It starts by converting the PDF page to an image using an image conversion backend (default pdfium), and then processes it to get horizontal and vertical line segments by applying a set of morphological transformations (erosion and dilation) using OpenCV.
.. note::
That image-based (*raster*) line detection is the default. When a PDF
draws its rules as native vector graphics, those exact line
coordinates are already in the document — and they sometimes render
too faintly for the rasteriser to pick up. The ``engine='combined'``
option (see :ref:`line_detection_engine`) reads those vector lines
directly and **unions** them into the rasterised line masks before the
grid below is reconstructed, so faintly-ruled vector tables are still
found. Because raster detection always runs first, the vector lines
can only add to the result — ``'combined'`` is never worse than the
default ``'raster'``.
Let's see how Lattice processes the second page of `this PDF`_, step-by-step.

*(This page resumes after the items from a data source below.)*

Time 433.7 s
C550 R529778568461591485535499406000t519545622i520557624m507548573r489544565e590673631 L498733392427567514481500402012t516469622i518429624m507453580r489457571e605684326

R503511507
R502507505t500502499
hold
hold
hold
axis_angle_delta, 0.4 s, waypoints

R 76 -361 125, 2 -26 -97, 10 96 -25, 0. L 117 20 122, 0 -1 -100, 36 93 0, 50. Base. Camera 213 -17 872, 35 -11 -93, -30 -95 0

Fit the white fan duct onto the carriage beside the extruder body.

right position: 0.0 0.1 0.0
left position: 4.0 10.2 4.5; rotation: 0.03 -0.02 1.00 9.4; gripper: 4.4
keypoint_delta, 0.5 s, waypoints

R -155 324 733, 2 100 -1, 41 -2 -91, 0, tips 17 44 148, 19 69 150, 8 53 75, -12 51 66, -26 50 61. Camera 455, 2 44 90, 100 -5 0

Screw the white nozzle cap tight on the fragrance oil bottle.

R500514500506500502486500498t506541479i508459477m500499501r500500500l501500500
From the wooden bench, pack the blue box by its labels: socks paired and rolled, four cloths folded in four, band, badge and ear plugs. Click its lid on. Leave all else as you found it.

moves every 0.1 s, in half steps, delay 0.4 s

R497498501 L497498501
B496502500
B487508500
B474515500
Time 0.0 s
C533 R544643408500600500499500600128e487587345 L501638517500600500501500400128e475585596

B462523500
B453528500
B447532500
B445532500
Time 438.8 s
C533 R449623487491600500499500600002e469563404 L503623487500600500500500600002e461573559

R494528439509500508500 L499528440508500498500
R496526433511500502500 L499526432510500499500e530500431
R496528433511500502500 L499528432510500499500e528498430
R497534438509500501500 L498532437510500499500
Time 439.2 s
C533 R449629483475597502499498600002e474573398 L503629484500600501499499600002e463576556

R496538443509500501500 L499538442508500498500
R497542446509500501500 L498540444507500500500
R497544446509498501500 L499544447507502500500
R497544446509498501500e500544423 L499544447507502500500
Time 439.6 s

.. _this PDF: ../_static/pdf/us-030.pdf
1. Line segments are detected.
.. image:: ../_static/png/plot_line.png
:height: 674
:width: 1366
:scale: 50%
:align: center
2. Line intersections are detected, by overlapping the detected line segments and "`and`_"ing their pixel intensities.
.. _and: https://en.wikipedia.org/wiki/Logical_conjunction
.. image:: ../_static/png/plot_joint.png
:height: 674
:width: 1366
:scale: 50%
:align: center
3. Table boundaries are computed by overlapping the detected line segments again, this time by "`or`_"ing their pixel intensities.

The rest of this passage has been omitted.